In school, she dutifully copied down and memorized the definiton—a star is a gaseous mass in space such as the Sun, which generates energy by thermonuclear reactions—but she never really believed it.

On Maggie's eighteenth birthday, she finally understood.

There was a fight. No one had seen it coming. Vampires, or black mages, or maybe both, or maybe one and the same; she didn't really know, she still didn't know. They'd gone for the Wardens.

More specifically, they'd gone for the Wardens' families.

Her mother had been at work, and the mage who'd hurt her hadn't stood a chance against thirty of Chicago's finest, all heavily armed and all very angry indeed. They'd only barely kept her father from killing that mage with his bare hands. They hadn't kept her mother from lapsing into a coma triggered by shock.

Poor Julia—her fifteenth birthday was lost in the struggle and the fear. Intermittent attacks that neither Maggie nor Julia was strong enough to stand off alone knocked against the house wards and once almost broke through, repelled only by bright bursts of energy that sparked from the shields and threw the vampires spiraling away. Their parents lay in the bed they shared; their mother outwardly uninjured but her face blank and closed, and their father, battered and bruised into unconsciouness. He held her hand tight in his, and neither of them woke.

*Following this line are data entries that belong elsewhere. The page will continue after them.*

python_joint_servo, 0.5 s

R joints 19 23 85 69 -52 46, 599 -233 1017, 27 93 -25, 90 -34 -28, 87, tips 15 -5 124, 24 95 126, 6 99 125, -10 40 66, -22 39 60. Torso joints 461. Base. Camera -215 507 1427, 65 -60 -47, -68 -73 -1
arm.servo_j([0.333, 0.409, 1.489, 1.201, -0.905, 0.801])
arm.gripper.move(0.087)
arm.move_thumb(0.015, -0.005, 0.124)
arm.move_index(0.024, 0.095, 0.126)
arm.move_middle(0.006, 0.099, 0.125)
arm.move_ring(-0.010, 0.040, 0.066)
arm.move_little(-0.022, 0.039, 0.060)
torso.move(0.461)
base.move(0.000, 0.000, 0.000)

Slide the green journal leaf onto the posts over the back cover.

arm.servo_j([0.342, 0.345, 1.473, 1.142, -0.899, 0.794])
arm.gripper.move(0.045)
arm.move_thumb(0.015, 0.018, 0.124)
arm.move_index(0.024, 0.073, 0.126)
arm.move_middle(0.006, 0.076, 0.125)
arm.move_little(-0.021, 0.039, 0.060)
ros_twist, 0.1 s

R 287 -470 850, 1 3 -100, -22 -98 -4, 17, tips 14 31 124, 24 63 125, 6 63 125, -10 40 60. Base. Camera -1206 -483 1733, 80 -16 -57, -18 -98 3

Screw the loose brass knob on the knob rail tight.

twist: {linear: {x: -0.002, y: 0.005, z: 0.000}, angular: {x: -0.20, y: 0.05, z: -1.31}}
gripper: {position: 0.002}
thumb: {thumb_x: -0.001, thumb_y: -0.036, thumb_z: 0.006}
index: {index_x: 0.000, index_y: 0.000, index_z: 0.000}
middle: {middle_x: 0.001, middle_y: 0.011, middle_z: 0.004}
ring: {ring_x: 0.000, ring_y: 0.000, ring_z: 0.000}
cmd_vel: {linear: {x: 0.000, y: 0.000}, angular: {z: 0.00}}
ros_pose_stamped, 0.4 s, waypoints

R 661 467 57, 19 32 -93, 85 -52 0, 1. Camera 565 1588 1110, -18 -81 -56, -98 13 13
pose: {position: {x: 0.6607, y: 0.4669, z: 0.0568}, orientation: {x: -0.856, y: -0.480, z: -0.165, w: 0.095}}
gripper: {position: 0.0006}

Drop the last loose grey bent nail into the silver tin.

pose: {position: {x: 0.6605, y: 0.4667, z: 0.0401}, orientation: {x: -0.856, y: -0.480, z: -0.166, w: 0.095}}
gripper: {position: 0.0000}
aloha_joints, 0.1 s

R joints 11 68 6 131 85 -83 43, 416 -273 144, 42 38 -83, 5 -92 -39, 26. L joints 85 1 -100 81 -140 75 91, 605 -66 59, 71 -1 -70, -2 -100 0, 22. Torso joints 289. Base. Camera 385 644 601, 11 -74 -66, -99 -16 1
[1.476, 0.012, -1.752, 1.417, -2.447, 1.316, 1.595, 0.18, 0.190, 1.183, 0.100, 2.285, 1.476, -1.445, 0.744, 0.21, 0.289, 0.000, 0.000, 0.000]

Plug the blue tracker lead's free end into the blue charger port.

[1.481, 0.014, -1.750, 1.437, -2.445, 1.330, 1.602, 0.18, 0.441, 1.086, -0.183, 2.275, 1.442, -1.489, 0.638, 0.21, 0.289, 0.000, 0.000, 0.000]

So the girls waited. That was all they could do in the end, wait.

Her father had brought her mother home, and nearly collapsed himself. He'd driven himself too far too fast, to save her mother. And Maggie understood why his pentacle and her snowflake fit together so perfectly.

It was over before anyone knew it. Her mother woke first, in a tangle of confused words and movements, and her father a dozen minutes later, crying out her mother's name. Another Warden dropped by, weary circles under his eyes, to tell them it was all right, all clear, they'd ended it. Julia collapsed in bed, exhausted by the worry, and did not wake for nearly eighteen hours. Her parents held each other on the couch; her father brushed a kiss across her mother's brow every so often, and her mother pressed her cheek to his shoulder. Maggie could almost hear their thoughts—they were safe, their children were safe. The stars had kept them all safe. The rest of the world could wait.

It was nearly nine o'clock at night before Maggie remembered it was her birthday.

She opened the door and peered out—saw no one, for which she was grateful, and slipped into the yard, turned her eyes to the sky instead. The stars were so bright and friendly, little clear diamonds on black velvet, or pinpricks through a dark sheet set before a brilliant light. Maggie wanted to reach up and tear the sheet away, expose the light, let the world shine or wither under its brilliance as it would.

She had a sudden conviction that beyond the night sky, there was perfection. Beyond the night sky, everyone was loved as much as her parents loved each other, as much as they loved her and her sister. Beyond the night sky, everyone had someone who fit them as well as Harry Dresden fit Karrin Murphy; everyone had their other half. Everything was right. Everything was safe and perfect and infinite. She touched the star around her neck.

Salvation lay in the light behind the darkness. In the stars.